Philippine Bishops’ Protest Betrays Church’s Divine Mission for Secular Activism

Philippine Bishops’ Protest Betrays Church’s Divine Mission for Secular Activism

The Catholic News Agency portal reports on alleged “Catholic” participation in nationwide Philippine protests against government corruption on November 30, 2025. The article describes rallies attended by 90,000 people, including “Cardinal” Pablo Virgilio David and other “bishops,” invoking the memory of the 1986 EDSA revolution that deposed Ferdinand Marcos Sr. The protests demand accountability for $2 billion allegedly stolen through corrupt infrastructure projects. “Cardinal” David is quoted praising the “quiet bravery” of protesters and calling the EDSA monument a symbol of “moral clarity over fear,” while “Bishop” Honesto Ongtioco of Cubao urged Filipinos to “hold accountable government officials.” The report frames these actions as an extension of the Church’s social mission, with activist “priest” Robert Reyes threatening further protests until government accountability is secured.


Naturalism Masquerading as Catholic Social Doctrine

The entire spectacle reduces the Church’s mission to secular activism, directly contradicting Pope Pius XI’s encyclical Quas Primas which declares: “When once men recognize, both in private and in public life, that Christ is King, society will at last receive the great blessings of real liberty, well-ordered discipline, peace and harmony” (QP §19). Nowhere do these conciliar “bishops” mention Christ’s kingship over nations or the duty to submit civil authority to divine law. Their silence reveals a modernist substitution of Catholic integralism with Enlightenment-derived contractual governance.
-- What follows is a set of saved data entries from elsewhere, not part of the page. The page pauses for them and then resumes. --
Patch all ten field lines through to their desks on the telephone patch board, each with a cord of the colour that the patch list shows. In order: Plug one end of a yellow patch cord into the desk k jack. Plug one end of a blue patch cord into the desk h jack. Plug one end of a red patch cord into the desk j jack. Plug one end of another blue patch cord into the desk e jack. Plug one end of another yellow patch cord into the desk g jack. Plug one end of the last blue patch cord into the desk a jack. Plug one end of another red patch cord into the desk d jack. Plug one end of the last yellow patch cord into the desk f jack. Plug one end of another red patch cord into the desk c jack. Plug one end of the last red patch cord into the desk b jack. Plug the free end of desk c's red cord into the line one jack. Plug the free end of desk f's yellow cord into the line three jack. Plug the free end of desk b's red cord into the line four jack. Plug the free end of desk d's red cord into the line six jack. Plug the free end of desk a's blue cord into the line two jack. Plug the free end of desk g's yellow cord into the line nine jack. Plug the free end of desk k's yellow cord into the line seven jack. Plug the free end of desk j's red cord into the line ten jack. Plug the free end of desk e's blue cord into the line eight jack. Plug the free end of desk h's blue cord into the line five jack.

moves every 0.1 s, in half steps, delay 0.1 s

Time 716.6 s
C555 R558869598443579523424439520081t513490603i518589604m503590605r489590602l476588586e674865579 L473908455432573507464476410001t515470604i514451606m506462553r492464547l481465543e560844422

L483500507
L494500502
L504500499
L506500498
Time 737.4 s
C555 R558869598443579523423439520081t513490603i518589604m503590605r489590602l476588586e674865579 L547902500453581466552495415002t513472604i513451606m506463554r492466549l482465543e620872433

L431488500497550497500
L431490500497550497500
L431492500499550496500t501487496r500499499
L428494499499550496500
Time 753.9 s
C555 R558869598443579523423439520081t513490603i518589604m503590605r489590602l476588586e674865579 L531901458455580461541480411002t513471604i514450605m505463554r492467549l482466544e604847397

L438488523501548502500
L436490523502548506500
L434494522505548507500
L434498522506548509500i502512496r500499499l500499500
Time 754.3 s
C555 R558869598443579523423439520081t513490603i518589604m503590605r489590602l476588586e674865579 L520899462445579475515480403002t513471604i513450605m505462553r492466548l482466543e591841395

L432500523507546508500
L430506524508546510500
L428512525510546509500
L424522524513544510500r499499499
“Bishop” Ongtioco’s call for “accountability and transparency” operates within purely naturalistic parameters, ignoring St. Paul’s admonition that “there is no power but from God: and those that are, are ordained of God” (Romans 13:1). The article’s repeated references to “democracy” as sacred ground (“the only soil where genuine change can take root”) constitute blasphemous equivalence with the Kingdom of Christ. This democratist fetish directly violates Pope Pius IX’s condemnation in the Syllabus of Errors: “The State, as being the origin and source of all rights, is endowed with a certain right not circumscribed by any limits” (Proposition 39).

Sacrilegious Exploitation of Sacred Spaces

The desecration of the EDSA People Power Monument for political theater exemplifies the conciliar sect’s profanation of holy sites. While true Catholics venerate spaces consecrated to divine worship, these apostates transform a monument to political upheaval into pseudo-liturgical space. David’s declaration that “EDSA is not a relic. It is a living vow” inverts true Catholic piety, substituting devotion to revolutionary myths for the lex orandi of the Roman Mass.

The presence of “seminarians” and “nuns” at these rallies constitutes scandal by confusing the faithful about the Church’s true weapons against injustice: prayer, penance, and the sacraments. St. Pius X’s Lamentabili Sane explicitly condemns such naturalistic reductions: “The sacraments merely serve to remind man of the presence of the ever-benevolent Creator” (Proposition 41). Where are the calls for Eucharistic processions or public Rosaries to implore divine intervention? Their absence proves these “clerics” have abandoned supernatural faith.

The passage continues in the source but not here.